Healthcare News & Insights

Cloud-based and virtual lessons learned from COVID-19 storm

Looking back to early January, there was no understanding of the storm about to hit the U.S. healthcare system, nor its devastating impacts. It would test hospitals, emergency clinics, frontline workers and the American public like never before – especially in terms of clinical and economic supply and demand. 

When a storm hits, most people have an umbrella to shield themselves from the rain. But what if you don’t have an umbrella?

Many hospitals, emergency departments and clinics had no umbrellas when the COVID-19 storm hit. As they scrambled in a situation that had no precedent, they looked to health IT as an umbrella that could offer some protection. This meant that technology vendors needed to quickly update and modify functionalities specific to COVID-19 in order to help these providers weather the emerging demand and supply.

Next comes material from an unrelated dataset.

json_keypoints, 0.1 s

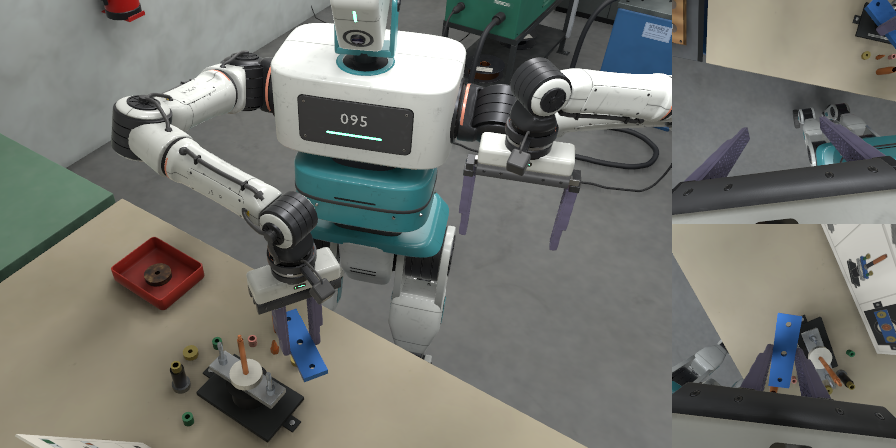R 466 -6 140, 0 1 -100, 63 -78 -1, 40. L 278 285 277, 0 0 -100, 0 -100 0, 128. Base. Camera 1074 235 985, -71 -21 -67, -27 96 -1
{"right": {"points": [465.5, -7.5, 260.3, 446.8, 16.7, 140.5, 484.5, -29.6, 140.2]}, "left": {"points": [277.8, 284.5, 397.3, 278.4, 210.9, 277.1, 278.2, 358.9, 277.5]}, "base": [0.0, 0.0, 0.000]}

Immediate and overwhelming demand

The New England Journal of Medicine details that on Jan. 19, 2020, the first case of COVID-19 was reported in Snohomish County – not too far from Seattle – by a man who went to an urgent care clinic with a cough and fever – one clinic and one case.

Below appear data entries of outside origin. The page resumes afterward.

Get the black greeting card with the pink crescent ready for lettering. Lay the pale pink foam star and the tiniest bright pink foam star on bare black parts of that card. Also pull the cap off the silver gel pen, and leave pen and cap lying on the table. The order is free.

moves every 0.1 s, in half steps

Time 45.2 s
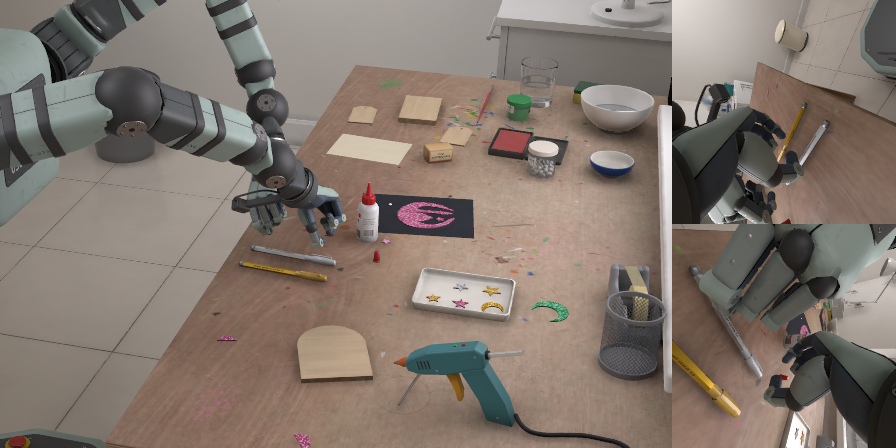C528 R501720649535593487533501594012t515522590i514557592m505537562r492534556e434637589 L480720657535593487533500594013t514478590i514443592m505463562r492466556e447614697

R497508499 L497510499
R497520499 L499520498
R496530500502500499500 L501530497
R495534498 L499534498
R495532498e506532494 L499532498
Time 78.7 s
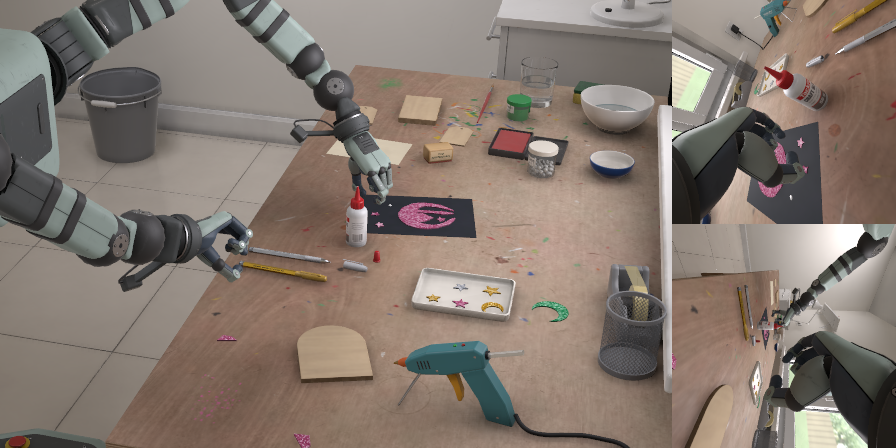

Not too long after that first case, the first COVID-19-related death was reported by the U.S. Centers for Disease Control and Prevention – a man in his 50s – also in the state of Washington. One hospital and one death.

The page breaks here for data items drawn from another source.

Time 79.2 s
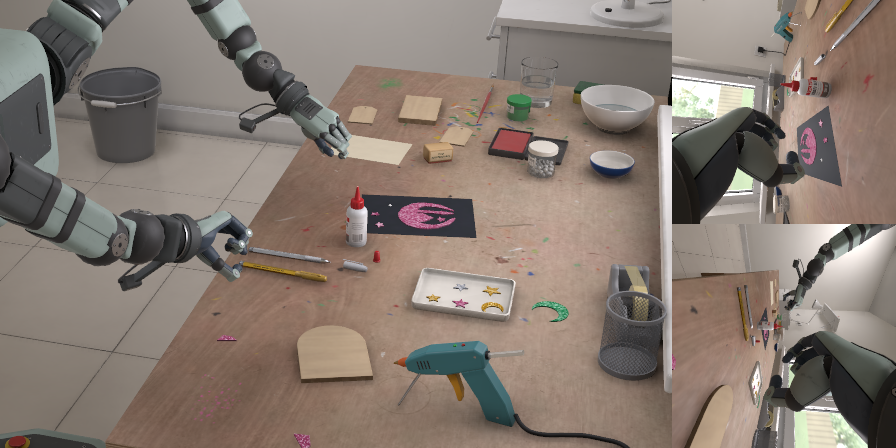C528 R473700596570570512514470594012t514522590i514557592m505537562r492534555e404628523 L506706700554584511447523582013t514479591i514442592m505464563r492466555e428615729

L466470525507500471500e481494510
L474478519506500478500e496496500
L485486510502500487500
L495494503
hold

Just months after the first case and the first death, the storm continues to rage (with numbers of cases and deaths continuing to rise exponentially).

The demand this pandemic has placed on healthcare and care delivery has been unprecedented. At first, there weren’t enough tests or ventilators, and then frontline workers (critical human resources) began falling ill – and dying – from the pandemic. Behind all this demand are patients – not faceless “cases” – that need timely and efficient solutions to track their tests, move them through the health system and get them critical care when they most need it.

Not only were manufacturers such as Ford, GE and General Motors changing their assembly lines to produce equipment such as ventilators to deal with the pandemic, other – not immediately noticeable –– companies were changing their health IT solution “assembly lines” because of the surge in demand.

Ultimately, everyone was working together to build a better umbrella to weather this storm.

Supplying the countrywide and global need

To deal with the pandemic meant the healthcare system and the technology companies that support it had to think differently, with a focus on coordinating data and information-sharing faster than ever. Some of those health IT companies had to completely rethink their business models and how they were going to meet the increasing needs; others had to modify the technologies they already had.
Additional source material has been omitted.